2) 'The teacher as an obstacle' (p. 14)

'There are [...] two types of teacher. There is (1) the Teacher and (2) the Class-master. There is the man who is a teacher because he likes children, and there is the man who is a teacher because he likes teaching. The latter may make an excellent teacher of history or literature: he conveys a subject and his attitude towards it to his pupils. But a language or any other skill is a thing which has to be learnt; the Class-master's task is to help the learners, and his main interest is in them. A great part of his work is done individually; his place is, so far as possible, in amongst the pupils, not up on the platform. The great enemy of the teacher, or rather the class-master, engaged in such work is restlessness and aggressiveness. Just watching people work is dull, difficult and boring to the active and aggressive lecturer-type. Maybe for this reason one may venture the opinion that women may tend to be better language-teachers than men. They are not so restless or aggressive, and perhaps they are apt to be more interested in the efforts of pupils as individuals than in their own performance as Protagonist on the Platform'. (pp. 14-15)

3) On learning how to learn

'Children are sent to school not merely to learn, but to learn how to learn. The small amount of English (or other language) which they acquire at school will be of little profit to them, and may even soon be forgotten, if they do not know how to go on learning afterwards. The most valuable lesson which a pupil can carry away from his English class is that he has learnt (or should have learnt) how to set about learning a language -- any language. The over-active teacher may indeed instil some English into his pupils, but he will have failed in his duty if he has not weaned them -- has failed to teach them how to learn'. (p. viii)

'[T]he larger the class and the more difficult the circumstances, the more important it is to stress learning as the objective. And the higher the elimination ['drop-out'], the more necessary it is to do so: if a pupil has learnt how to learn he can go on learning afterwards'. (p. 15)

4) The value of (good) textbooks

'Of all aspects of English teaching as a foreign language the most neglected has been the science of textbook construction. Until the textbook is regarded as a public utility, the teacher's sharpest tool to be perfected regardless of labour and expense, no great improvement can be made in the teaching of English in schools as a whole ad the unfavourably circumstanced school in particular'. (p. 94)

From the end of a radio broadcast by Michael West on 'Teaching English under Difficult Circumstances'Link opens in a new window (source and date unknown). This extract from 11.34 onwards:

'This is the last of my broadcasts. In conclusion, let me express the hope that what I’ve said may have been helpful to my fellow teachers in the unfavourably circumstanced schools.

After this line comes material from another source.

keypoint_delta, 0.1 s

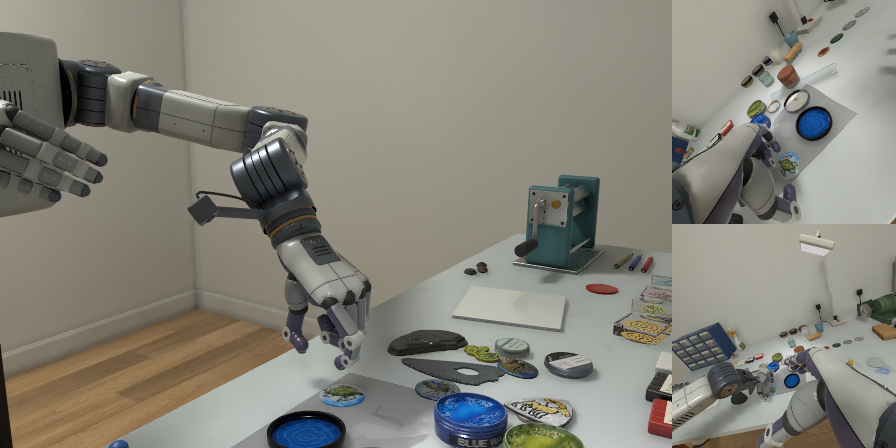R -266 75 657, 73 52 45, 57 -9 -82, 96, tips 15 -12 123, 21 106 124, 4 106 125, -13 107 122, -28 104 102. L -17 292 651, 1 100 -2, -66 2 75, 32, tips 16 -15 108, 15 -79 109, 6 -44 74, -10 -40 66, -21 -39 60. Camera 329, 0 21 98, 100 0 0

In one sense, we teachers in such schools are fortunate because we are compelled to face realities. The teacher in the small, favourably circumstanced school may get away with a badly planned lesson with multiple aims in which he – or she – talks far too much and the pupils spend far too much time merely listening. But the teacher in a big class is forced to realize that language is a thing which is learnt by practice. It is learnt by the pupils. He cannot, if he is to get results, stand and talk and talk in front of the class. The pupils will soon get restless and anyhow they will not acquire practice in the use of the language. His job is to help the pupils to do the work.

This realization – that a language is learnt and not taught – might produce better results even in the most favourably circumstanced school, where things are too easy for the teacher and the devastating results of his – or her - talkativeness are less evident.

Well, so I must say goodbye to those who have been listening to me. And if I may, in bidding you goodbye, I would like to leave one last saying with you. And it is:

A language is learnt rather than taught, and too much teaching can be an obstacle to learning'.